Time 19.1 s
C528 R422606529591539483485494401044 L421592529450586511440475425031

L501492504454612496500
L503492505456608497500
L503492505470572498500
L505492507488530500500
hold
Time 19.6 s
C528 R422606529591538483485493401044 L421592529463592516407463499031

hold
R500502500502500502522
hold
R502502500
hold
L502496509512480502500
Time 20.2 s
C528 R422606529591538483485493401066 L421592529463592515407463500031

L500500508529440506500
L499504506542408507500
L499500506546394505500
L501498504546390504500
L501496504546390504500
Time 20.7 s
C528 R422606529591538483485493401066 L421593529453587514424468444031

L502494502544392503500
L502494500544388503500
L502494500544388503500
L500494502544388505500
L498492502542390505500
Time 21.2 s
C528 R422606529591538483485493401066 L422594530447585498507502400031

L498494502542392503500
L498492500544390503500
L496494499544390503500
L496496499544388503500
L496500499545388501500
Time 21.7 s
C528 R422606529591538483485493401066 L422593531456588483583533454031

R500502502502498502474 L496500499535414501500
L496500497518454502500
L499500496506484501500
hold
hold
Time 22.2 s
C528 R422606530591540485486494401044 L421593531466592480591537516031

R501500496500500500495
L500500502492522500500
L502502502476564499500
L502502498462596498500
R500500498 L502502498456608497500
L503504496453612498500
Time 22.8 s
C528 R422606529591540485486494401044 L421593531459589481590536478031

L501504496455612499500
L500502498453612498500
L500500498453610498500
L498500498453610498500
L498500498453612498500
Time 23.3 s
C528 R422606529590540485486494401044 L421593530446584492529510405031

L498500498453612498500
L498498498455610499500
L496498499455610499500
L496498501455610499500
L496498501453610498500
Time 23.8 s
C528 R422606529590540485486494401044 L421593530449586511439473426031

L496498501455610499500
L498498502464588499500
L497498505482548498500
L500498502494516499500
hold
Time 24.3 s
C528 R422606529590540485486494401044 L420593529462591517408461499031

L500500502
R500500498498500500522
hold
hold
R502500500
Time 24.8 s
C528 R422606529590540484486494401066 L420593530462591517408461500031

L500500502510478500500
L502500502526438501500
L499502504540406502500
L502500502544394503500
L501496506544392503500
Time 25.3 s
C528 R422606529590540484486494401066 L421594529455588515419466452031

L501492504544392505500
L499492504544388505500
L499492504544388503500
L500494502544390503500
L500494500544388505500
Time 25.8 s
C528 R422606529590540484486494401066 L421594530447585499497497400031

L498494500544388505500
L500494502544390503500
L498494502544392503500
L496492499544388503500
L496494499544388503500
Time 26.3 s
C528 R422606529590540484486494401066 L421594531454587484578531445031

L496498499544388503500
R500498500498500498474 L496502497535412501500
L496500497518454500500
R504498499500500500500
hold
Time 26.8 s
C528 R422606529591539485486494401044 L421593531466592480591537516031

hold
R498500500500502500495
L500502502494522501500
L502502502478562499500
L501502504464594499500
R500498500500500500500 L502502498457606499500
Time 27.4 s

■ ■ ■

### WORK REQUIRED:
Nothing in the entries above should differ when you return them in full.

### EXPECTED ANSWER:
Time 19.1 s
C528 R422606529591539483485494401044 L421592529450586511440475425031

L501492504454612496500
L503492505456608497500
L503492505470572498500
L505492507488530500500
hold
Time 19.6 s
C528 R422606529591538483485493401044 L421592529463592516407463499031

hold
R500502500502500502522
hold
R502502500
hold
L502496509512480502500
Time 20.2 s
C528 R422606529591538483485493401066 L421592529463592515407463500031

L500500508529440506500
L499504506542408507500
L499500506546394505500
L501498504546390504500
L501496504546390504500
Time 20.7 s
C528 R422606529591538483485493401066 L421593529453587514424468444031

L502494502544392503500
L502494500544388503500
L502494500544388503500
L500494502544388505500
L498492502542390505500
Time 21.2 s
C528 R422606529591538483485493401066 L422594530447585498507502400031

L498494502542392503500
L498492500544390503500
L496494499544390503500
L496496499544388503500
L496500499545388501500
Time 21.7 s
C528 R422606529591538483485493401066 L422593531456588483583533454031

R500502502502498502474 L496500499535414501500
L496500497518454502500
L499500496506484501500
hold
hold
Time 22.2 s
C528 R422606530591540485486494401044 L421593531466592480591537516031

R501500496500500500495
L500500502492522500500
L502502502476564499500
L502502498462596498500
R500500498 L502502498456608497500
L503504496453612498500
Time 22.8 s
C528 R422606529591540485486494401044 L421593531459589481590536478031

L501504496455612499500
L500502498453612498500
L500500498453610498500
L498500498453610498500
L498500498453612498500
Time 23.3 s
C528 R422606529590540485486494401044 L421593530446584492529510405031

L498500498453612498500
L498498498455610499500
L496498499455610499500
L496498501455610499500
L496498501453610498500
Time 23.8 s
C528 R422606529590540485486494401044 L421593530449586511439473426031

L496498501455610499500
L498498502464588499500
L497498505482548498500
L500498502494516499500
hold
Time 24.3 s
C528 R422606529590540485486494401044 L420593529462591517408461499031

L500500502
R500500498498500500522
hold
hold
R502500500
Time 24.8 s
C528 R422606529590540484486494401066 L420593530462591517408461500031

L500500502510478500500
L502500502526438501500
L499502504540406502500
L502500502544394503500
L501496506544392503500
Time 25.3 s
C528 R422606529590540484486494401066 L421594529455588515419466452031

L501492504544392505500
L499492504544388505500
L499492504544388503500
L500494502544390503500
L500494500544388505500
Time 25.8 s
C528 R422606529590540484486494401066 L421594530447585499497497400031

L498494500544388505500
L500494502544390503500
L498494502544392503500
L496492499544388503500
L496494499544388503500
Time 26.3 s
C528 R422606529590540484486494401066 L421594531454587484578531445031

L496498499544388503500
R500498500498500498474 L496502497535412501500
L496500497518454500500
R504498499500500500500
hold
Time 26.8 s
C528 R422606529591539485486494401044 L421593531466592480591537516031

hold
R498500500500502500495
L500502502494522501500
L502502502478562499500
L501502504464594499500
R500498500500500500500 L502502498457606499500
Time 27.4 s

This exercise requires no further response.